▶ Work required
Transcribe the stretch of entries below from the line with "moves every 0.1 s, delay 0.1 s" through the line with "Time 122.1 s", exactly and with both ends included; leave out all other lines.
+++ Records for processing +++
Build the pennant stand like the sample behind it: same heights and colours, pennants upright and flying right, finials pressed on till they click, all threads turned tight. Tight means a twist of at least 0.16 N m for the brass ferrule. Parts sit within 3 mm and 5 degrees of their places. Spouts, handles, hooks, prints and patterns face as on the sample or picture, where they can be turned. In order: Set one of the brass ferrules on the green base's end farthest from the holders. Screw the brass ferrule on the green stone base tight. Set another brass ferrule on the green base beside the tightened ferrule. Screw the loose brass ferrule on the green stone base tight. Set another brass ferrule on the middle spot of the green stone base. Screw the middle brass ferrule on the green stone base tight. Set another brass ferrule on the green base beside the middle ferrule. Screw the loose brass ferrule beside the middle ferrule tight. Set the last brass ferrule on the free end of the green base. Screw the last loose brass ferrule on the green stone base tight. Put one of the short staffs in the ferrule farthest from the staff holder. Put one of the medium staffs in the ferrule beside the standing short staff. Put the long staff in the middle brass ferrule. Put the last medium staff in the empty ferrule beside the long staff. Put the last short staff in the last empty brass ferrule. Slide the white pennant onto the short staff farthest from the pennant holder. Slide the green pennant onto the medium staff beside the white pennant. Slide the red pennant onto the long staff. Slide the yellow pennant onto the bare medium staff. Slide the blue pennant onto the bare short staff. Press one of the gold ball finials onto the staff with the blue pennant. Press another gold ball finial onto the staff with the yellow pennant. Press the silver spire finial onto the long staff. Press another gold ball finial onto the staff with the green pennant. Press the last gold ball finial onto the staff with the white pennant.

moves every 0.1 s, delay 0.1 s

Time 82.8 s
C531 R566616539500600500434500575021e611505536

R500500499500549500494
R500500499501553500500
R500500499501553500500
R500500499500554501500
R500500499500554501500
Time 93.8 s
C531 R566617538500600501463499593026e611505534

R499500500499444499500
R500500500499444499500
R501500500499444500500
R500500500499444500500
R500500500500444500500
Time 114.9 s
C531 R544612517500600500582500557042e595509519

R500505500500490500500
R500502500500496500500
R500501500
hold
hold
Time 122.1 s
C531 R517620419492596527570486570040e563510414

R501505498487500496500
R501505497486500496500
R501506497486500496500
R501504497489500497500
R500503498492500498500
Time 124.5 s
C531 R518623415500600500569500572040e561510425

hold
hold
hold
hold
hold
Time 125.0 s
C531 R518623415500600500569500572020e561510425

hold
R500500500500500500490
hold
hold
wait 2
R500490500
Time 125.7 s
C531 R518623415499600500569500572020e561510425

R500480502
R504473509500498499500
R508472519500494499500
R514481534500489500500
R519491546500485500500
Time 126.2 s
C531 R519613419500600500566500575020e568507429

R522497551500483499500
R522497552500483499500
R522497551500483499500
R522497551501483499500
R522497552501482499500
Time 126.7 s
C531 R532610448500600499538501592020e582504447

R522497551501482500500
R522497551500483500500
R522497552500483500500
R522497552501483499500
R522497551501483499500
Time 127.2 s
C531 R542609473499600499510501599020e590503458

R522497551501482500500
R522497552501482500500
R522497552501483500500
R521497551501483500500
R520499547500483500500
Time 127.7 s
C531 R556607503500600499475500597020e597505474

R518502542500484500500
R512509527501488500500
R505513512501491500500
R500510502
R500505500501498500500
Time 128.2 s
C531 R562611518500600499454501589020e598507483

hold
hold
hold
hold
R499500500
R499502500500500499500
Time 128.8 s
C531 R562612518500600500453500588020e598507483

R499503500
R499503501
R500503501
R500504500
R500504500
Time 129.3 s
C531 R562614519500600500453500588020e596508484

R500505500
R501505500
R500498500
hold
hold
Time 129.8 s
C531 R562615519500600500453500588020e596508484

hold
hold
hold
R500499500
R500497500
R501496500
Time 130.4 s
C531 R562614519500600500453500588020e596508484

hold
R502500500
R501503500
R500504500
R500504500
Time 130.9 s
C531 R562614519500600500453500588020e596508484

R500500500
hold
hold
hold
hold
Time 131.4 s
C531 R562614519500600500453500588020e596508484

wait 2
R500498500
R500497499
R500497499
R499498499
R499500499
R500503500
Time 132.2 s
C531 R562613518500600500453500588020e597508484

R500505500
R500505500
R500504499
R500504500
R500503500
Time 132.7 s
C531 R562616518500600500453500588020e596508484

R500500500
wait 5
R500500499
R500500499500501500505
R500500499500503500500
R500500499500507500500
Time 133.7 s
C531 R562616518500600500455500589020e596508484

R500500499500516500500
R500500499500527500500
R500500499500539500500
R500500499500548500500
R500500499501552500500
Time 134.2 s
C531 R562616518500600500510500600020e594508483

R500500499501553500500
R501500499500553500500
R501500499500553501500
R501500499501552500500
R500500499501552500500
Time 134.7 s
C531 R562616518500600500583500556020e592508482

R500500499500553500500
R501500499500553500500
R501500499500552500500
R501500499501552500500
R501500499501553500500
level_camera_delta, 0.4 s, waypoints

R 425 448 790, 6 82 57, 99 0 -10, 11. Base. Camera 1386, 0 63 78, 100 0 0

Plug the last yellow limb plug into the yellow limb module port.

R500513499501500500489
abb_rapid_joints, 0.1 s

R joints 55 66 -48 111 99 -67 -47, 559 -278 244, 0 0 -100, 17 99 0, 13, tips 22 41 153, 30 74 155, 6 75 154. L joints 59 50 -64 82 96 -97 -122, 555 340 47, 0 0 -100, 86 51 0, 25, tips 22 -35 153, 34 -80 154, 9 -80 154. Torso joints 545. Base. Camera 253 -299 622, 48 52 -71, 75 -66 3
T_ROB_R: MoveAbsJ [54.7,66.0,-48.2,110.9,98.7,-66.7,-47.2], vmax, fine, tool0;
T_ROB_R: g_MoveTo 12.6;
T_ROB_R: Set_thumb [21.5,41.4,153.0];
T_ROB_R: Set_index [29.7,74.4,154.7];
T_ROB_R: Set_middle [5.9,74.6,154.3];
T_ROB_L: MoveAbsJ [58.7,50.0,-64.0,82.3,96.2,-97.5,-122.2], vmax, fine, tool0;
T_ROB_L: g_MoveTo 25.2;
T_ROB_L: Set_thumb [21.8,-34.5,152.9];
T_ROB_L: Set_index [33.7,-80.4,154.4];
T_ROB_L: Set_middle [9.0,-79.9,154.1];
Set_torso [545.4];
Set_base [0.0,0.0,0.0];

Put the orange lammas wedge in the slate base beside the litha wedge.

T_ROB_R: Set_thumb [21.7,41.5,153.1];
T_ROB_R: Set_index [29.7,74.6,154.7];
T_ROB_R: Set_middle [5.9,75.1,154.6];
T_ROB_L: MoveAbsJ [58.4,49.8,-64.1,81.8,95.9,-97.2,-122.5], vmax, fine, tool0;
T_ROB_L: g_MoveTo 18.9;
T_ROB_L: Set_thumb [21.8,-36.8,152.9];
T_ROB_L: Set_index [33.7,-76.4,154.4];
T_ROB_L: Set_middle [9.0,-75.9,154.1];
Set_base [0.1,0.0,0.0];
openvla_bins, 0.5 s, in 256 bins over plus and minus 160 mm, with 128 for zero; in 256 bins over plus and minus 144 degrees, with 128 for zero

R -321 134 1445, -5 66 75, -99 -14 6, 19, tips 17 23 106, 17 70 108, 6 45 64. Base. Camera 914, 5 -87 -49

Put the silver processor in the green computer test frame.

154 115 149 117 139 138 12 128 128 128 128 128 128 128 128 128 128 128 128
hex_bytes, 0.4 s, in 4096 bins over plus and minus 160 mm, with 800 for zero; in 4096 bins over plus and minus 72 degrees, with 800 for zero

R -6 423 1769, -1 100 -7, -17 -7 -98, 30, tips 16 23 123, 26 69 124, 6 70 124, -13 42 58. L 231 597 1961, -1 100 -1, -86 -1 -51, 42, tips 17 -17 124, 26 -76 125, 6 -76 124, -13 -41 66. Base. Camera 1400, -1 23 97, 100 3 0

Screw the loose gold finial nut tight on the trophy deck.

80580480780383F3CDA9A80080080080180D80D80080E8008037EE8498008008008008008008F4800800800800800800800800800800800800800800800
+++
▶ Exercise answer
moves every 0.1 s, delay 0.1 s

Time 82.8 s
C531 R566616539500600500434500575021e611505536

R500500499500549500494
R500500499501553500500
R500500499501553500500
R500500499500554501500
R500500499500554501500
Time 93.8 s
C531 R566617538500600501463499593026e611505534

R499500500499444499500
R500500500499444499500
R501500500499444500500
R500500500499444500500
R500500500500444500500
Time 114.9 s
C531 R544612517500600500582500557042e595509519

R500505500500490500500
R500502500500496500500
R500501500
hold
hold
Time 122.1 s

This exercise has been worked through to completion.